La Fricka de Judith Braun a visuellement des allures bourgeoises, et se démarque par la largesse de son timbre et le lyrisme de sa tessiture, ainsi que la clarté de son articulation. Les voyelles longues lui permettent toutefois de déployer davantage de projection et de netteté de timbre. La Freia d’Elizabeth Wiles se distingue dans ses quelques interventions par la rondeur de son timbre et d’exquises notes longues. En Froh, Angelos Samartzis s’illustre par sa longueur de phrasé et sa musicalité, mais a malheureusement des allures de ténor verdien s'imaginant au Met (pêchant par excès de projection, a fortiori en comparaison avec le Donner de Stefan Röttig manifestement souffrant et/ou fatigué ce jour là au vu de son timbre voilé).
Finalement, chez les Nibelungen, le Mime de Paul McNamara accentue l’aspect « chien battu » inhérent au rôle. Le timbre est léger, la tessiture dramatique et il s’illustre particulièrement dans la précision de sa rythmique et de ses exclamations. La projection est fort bonne sur l’ensemble de la tessiture. Pour le martyriser, il peut compter en Alberich sur un Werner Van Mechelen en grande forme, constamment soucieux de son intensité dramatique ainsi que de sa projection, nonobstant les saccades imposées par ses répliques. Le timbre est rond, l’articulation impeccable, et il parvient, notamment durant son invocation des Nibelungen au début de l’ultime scène et durant sa malédiction, à distiller une noirceur palpable dans la salle.

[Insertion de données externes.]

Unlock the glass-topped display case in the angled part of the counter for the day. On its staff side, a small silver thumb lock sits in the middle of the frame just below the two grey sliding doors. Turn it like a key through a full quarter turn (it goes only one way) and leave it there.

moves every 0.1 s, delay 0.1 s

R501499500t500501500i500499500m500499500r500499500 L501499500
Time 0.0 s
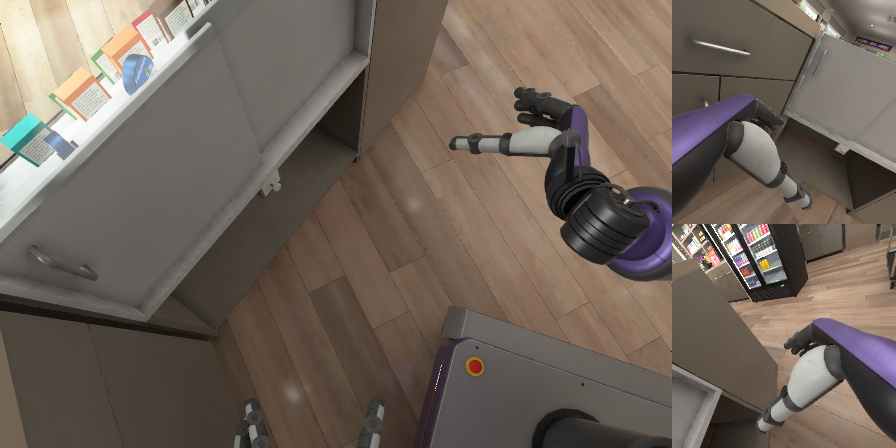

Pour accueillir ce Prologue (aux trois journées du cycle que sont La Walkyrie, Siegfried, et Le Crépuscule des dieux), l’Opéra Royal peut compter sur un auditoire particulièrement concentré pour l’occasion. Le rendez-vous est donc pris avec la même troupe le 17 mars prochain pour La Walkyrie : à en juger par l'accueil chaleureux à la fin de cette soirée, il est possible de gager que beaucoup reviendront.